On November 6, News Corp. chairman and CEO Rupert Murdoch reportedly said at a conference in Tokyo that U.S. casualties in Iraq, “by the terms of any previous war are quite minute,” as the weblog Democratic Underground noted. He further stated: “I believe it was right to go in there. I believe that certainly the execution that has followed that has included many mistakes. But that's easy to say after the event.” Murdoch, whose conservative media empire includes Fox News Channel, the New York Post, and The Weekly Standard, vocally supported the war in 2003, citing potential economic benefits. As of November 3, according to CNN, a total of 2,836 U.S. soldiers have been killed since the invasion of Iraq in March 2003.

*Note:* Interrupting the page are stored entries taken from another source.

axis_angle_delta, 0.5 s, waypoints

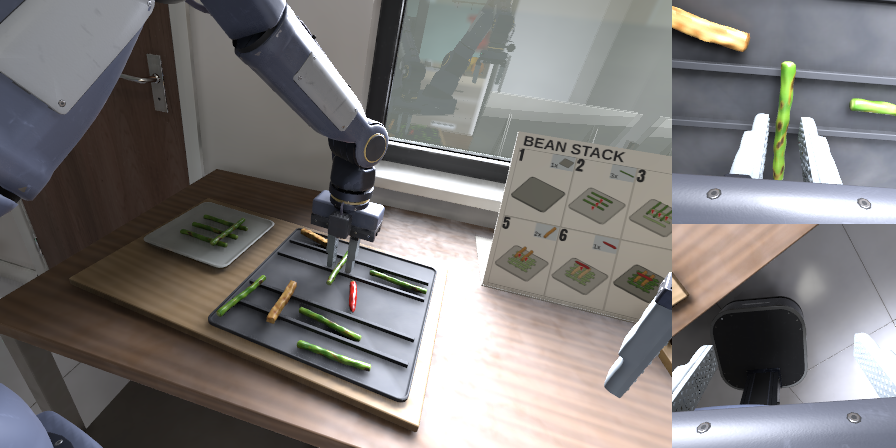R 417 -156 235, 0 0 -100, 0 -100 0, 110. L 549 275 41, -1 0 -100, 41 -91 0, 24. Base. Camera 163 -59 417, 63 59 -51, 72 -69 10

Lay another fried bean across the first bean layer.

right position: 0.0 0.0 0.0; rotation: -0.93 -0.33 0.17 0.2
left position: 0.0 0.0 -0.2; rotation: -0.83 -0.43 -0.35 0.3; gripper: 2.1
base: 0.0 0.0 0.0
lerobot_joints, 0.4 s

From a November 6 Agence France Presse article, published in The Times of India:
Media mogul Rupert Murdoch said on Monday he had no regrets about supporting the US-led invasion of Iraq and argued that the US death toll in the conflict was “minute” from a historical perspective.

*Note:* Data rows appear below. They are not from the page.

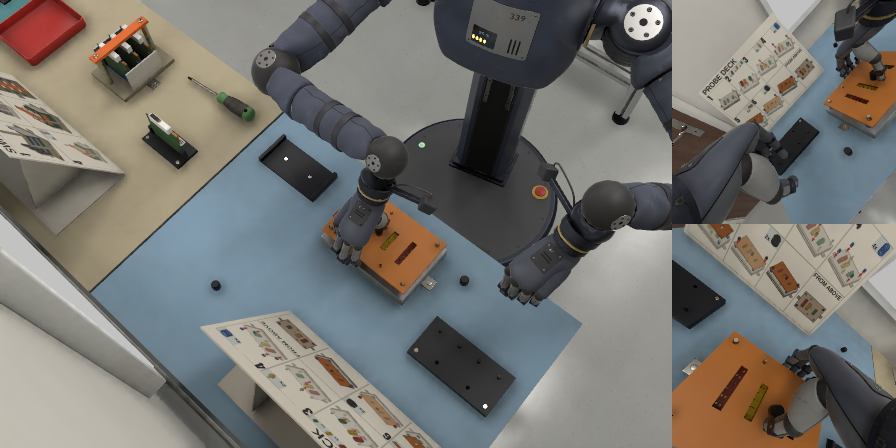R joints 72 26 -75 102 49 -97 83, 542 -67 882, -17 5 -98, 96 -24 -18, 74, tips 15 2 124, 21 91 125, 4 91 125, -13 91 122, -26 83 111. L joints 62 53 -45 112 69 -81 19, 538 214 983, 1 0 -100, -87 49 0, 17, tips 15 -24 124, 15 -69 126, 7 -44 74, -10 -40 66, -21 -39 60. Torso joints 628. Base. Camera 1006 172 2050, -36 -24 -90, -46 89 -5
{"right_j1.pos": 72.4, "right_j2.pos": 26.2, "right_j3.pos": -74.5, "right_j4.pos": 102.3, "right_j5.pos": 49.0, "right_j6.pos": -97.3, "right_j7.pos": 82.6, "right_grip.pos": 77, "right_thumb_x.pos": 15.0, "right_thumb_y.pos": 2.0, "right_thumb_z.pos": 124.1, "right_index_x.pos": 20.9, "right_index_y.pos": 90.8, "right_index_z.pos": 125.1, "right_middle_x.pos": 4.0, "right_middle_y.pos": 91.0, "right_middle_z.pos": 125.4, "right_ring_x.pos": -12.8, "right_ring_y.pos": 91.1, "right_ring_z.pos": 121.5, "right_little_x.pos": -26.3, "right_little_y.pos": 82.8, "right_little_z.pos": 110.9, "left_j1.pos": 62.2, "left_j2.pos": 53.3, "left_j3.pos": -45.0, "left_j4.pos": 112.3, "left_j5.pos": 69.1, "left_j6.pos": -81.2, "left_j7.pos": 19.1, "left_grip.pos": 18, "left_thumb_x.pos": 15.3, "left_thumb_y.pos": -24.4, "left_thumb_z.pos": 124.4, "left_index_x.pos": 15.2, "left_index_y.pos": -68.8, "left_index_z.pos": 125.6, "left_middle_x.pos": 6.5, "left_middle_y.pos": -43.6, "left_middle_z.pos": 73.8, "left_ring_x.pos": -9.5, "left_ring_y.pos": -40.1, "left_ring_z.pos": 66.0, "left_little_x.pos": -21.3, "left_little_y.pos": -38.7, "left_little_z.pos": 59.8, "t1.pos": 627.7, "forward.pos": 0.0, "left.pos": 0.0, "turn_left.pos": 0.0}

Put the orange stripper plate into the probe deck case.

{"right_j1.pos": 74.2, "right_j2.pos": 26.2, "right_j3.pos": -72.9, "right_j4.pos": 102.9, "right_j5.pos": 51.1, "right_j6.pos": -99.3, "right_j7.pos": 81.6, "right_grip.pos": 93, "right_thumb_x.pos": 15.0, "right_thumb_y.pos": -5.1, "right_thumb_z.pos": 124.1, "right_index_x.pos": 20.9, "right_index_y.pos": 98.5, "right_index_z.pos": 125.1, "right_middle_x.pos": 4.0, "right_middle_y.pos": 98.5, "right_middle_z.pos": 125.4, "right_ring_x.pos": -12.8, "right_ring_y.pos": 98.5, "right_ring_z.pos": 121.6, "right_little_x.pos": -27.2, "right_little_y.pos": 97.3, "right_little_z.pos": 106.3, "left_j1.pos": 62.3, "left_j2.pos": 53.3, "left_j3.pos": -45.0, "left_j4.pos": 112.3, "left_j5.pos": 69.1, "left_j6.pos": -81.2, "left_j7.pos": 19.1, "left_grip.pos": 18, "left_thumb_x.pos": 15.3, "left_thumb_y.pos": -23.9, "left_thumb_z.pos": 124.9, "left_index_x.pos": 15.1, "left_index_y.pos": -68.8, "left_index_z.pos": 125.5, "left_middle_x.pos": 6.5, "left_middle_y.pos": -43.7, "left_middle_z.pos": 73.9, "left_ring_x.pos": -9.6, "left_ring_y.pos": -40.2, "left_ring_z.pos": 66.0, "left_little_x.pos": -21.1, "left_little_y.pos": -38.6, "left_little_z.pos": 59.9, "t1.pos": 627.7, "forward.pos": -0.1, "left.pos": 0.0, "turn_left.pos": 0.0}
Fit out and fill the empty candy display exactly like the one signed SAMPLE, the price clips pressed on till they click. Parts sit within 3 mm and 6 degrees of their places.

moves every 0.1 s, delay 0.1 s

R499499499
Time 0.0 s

The conservative News Corp chief spoke on the eve of US elections where President George W Bush's Republican Party was expected to lose seats in part due to a backlash over the war.
"The death toll, certainly of Americans there, by the terms of any previous war are quite minute," Murdoch told reporters at a conference in Tokyo.

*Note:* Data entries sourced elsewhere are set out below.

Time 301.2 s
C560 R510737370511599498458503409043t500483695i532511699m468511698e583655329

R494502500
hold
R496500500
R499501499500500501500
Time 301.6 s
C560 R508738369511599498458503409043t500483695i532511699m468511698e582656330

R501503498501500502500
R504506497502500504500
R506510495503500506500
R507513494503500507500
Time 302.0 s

“Of course no one likes any death toll, but the war now, at the moment, it's certainly trying to prevent a civil war and to prevent Iraqis killing each other.”
[...]
"I believe it was right to go in there. I believe that certainly the execution that has followed that has included many mistakes," Murdoch said.
“But that's easy to say after the event. It's much easier to criticize the conduct of the war today in the media than it was in previous wars. I'm sure there were great mistakes made in the past, too.”
In February 2003, Murdoch expressed his support for the then-pending invasion of Iraq and stressed the potential economic benefits of such action. “The greatest thing to come of this to the world economy, if you could put it that way, would be $20 a barrel for oil,” he told The Bulletin, an Australian magazine, in a February 12, 2003, interview. According to The Guardian (London), in an interview with Fortune magazine in 2003, Murdoch stated: “Who knows what the future holds? I have a pretty optimistic medium and long-term view but things are going to be pretty sticky until we get Iraq behind us. But once it's behind us, the whole world will benefit from cheaper oil which will be a bigger stimulus than anything else.”
In early 2004, Murdoch claimed that the situation in Iraq had been “misrepresented” and asserted that the insurgents there were “not really trying to kill Americans.” From the April 7, 2004, interview with Australian radio host Alan Jones:
JONES: The continuing presence in Iraq has become a divisive political issue here. What do you say about that?
MURDOCH: Clearly, we have no alternative. We have got to see the job through. And I think it is being misrepresented. There's tremendous progress in Iraq. All the kids are back at school - ten per cent more than when Saddam Hussein was there. There is one per cent more fresh water. There's ... most of Iraq is doing extremely well.
There is one small part where the Sunnis are, which were the people who supported Saddam Hussein, who are giving trouble, and more by, I think, giving cover to international terrorists and people from the Taliban and from Afghanistan coming in. And it's not - this is notable - they're not really trying to kill Americans even, they're trying to kill people, like, from the United Nations. Anyone who is trying to come in and help get their country going properly.